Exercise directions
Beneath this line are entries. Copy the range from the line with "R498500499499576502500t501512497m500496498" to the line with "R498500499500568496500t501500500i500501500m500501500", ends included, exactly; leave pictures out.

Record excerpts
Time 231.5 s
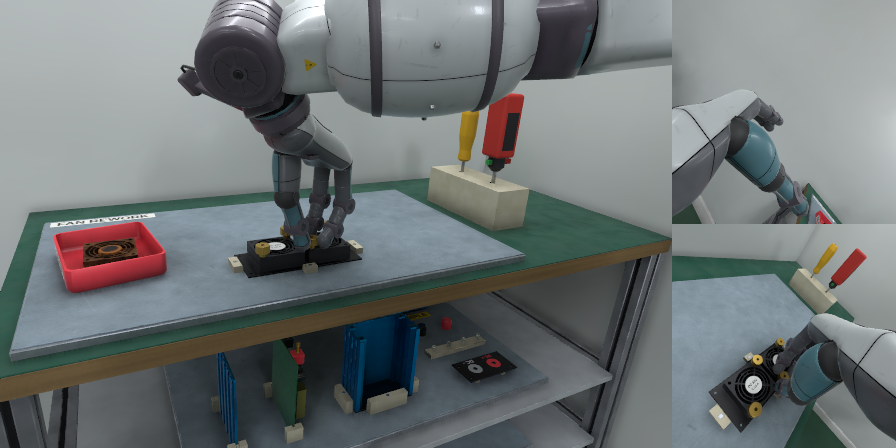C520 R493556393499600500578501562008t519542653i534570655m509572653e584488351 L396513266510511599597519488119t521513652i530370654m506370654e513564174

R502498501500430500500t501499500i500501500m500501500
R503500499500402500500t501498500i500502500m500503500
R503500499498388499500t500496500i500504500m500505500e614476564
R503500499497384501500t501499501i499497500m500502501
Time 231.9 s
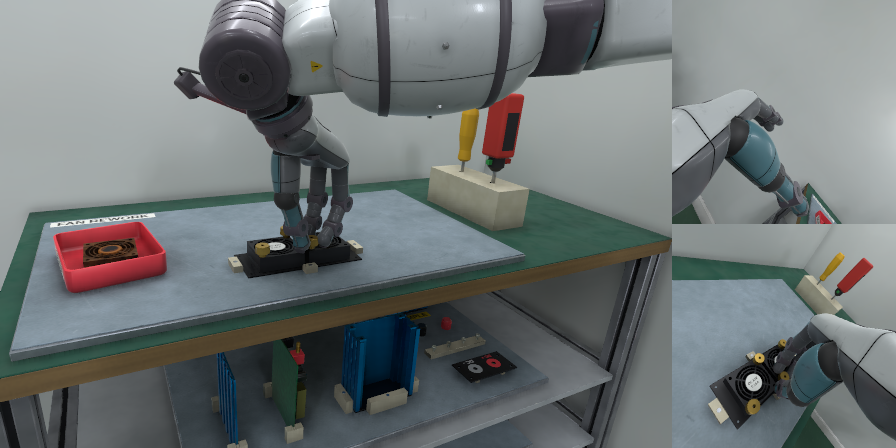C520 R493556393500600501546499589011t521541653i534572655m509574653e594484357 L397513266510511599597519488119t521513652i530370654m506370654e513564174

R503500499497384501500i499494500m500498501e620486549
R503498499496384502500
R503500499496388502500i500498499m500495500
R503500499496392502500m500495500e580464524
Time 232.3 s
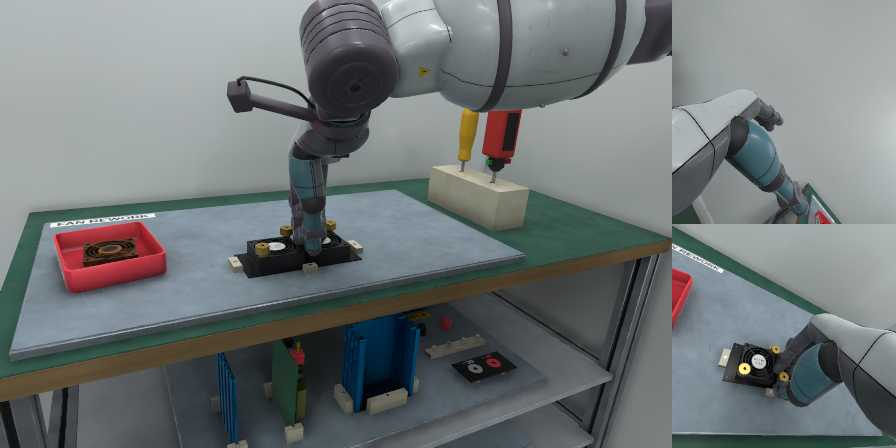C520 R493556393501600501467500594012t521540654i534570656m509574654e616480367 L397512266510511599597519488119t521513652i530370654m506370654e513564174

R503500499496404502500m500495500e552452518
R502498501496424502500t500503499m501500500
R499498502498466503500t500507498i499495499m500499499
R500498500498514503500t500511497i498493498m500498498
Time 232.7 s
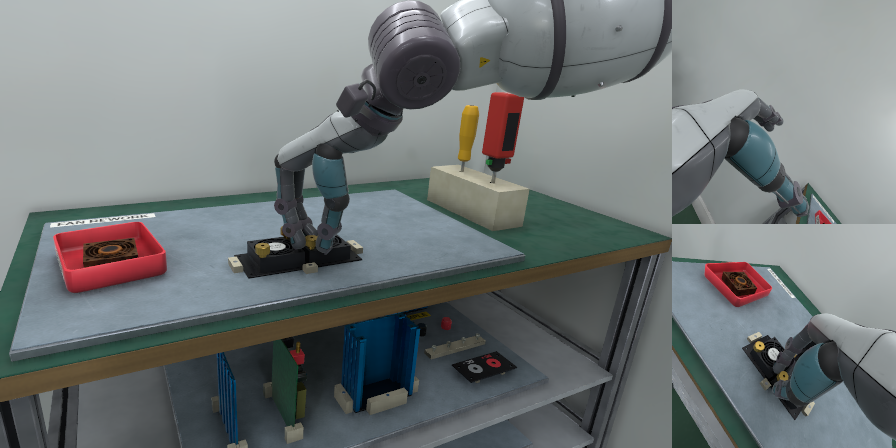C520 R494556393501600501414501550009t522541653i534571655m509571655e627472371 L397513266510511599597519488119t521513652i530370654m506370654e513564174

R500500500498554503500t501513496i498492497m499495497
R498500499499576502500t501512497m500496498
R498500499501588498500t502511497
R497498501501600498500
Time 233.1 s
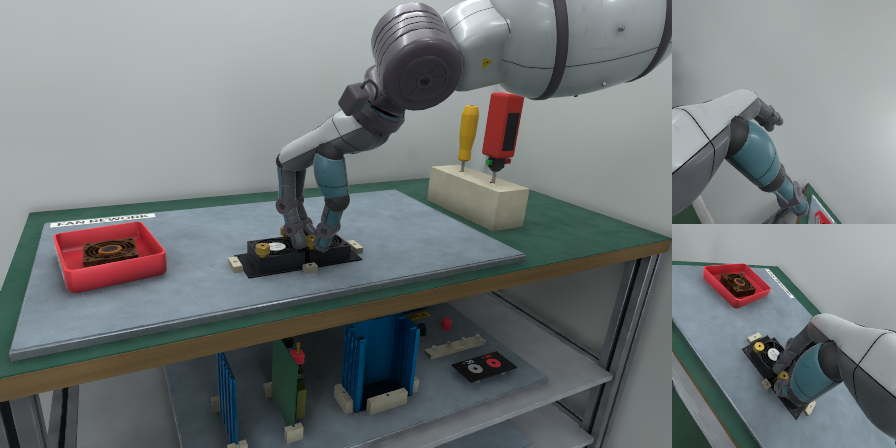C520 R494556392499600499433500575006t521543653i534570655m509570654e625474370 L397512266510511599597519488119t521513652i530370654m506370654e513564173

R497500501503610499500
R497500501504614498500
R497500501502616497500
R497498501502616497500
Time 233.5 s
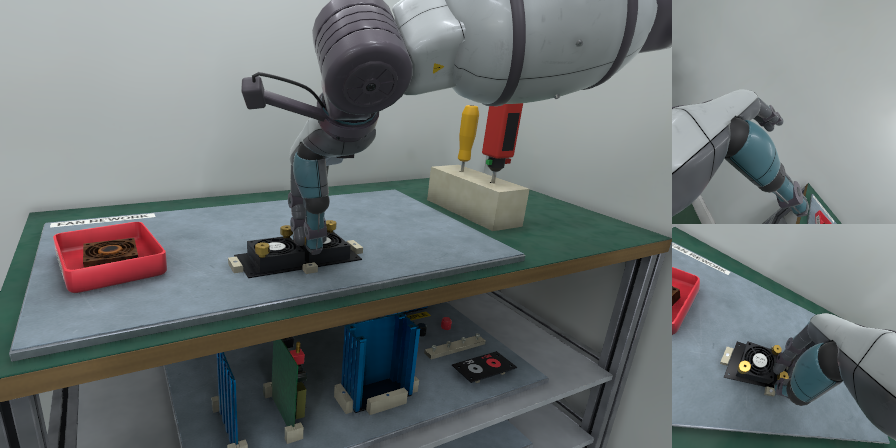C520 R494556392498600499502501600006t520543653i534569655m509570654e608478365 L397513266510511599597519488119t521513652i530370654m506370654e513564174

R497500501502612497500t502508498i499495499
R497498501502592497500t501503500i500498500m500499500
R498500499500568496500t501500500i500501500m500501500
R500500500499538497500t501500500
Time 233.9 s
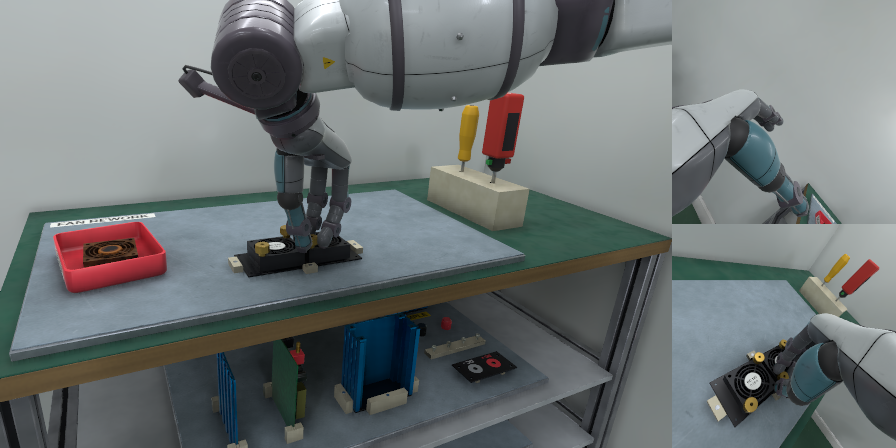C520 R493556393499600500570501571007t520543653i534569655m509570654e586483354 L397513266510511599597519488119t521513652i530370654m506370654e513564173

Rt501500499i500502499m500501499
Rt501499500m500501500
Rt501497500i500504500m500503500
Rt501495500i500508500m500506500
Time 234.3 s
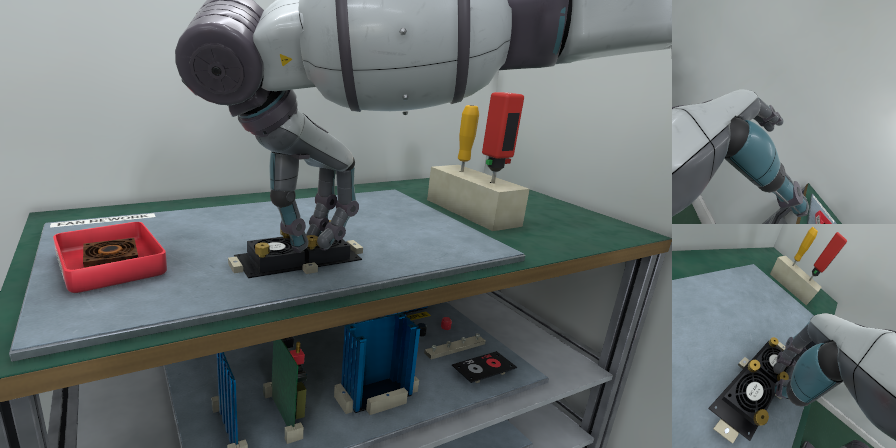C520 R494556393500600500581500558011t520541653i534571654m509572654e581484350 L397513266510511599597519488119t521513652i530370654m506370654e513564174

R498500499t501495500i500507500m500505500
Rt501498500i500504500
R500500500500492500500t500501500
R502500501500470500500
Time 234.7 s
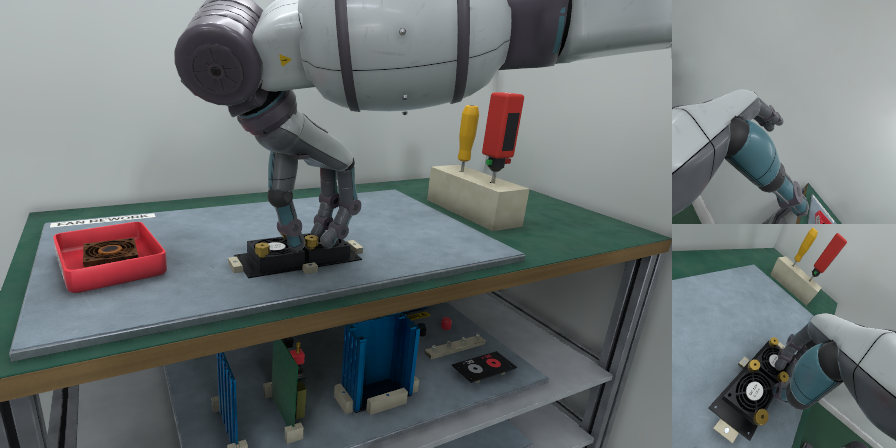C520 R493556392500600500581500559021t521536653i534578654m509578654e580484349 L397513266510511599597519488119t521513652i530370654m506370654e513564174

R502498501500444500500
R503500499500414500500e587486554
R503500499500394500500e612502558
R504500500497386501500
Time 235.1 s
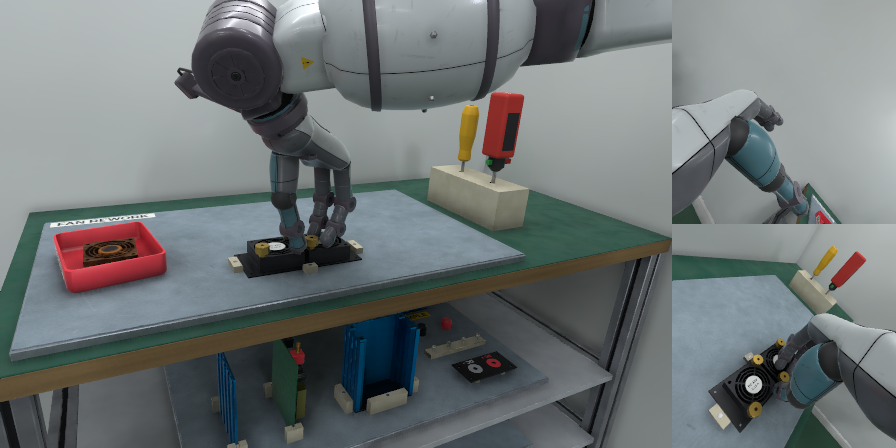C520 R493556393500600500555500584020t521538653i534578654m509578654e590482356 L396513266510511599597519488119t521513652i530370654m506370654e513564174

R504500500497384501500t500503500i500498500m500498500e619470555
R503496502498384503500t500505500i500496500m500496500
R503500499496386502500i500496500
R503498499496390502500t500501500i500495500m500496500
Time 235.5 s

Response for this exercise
R498500499499576502500t501512497m500496498
R498500499501588498500t502511497
R497498501501600498500
Time 233.1 s
C520 R494556392499600499433500575006t521543653i534570655m509570654e625474370 L397512266510511599597519488119t521513652i530370654m506370654e513564173

R497500501503610499500
R497500501504614498500
R497500501502616497500
R497498501502616497500
Time 233.5 s
C520 R494556392498600499502501600006t520543653i534569655m509570654e608478365 L397513266510511599597519488119t521513652i530370654m506370654e513564174

R497500501502612497500t502508498i499495499
R497498501502592497500t501503500i500498500m500499500
R498500499500568496500t501500500i500501500m500501500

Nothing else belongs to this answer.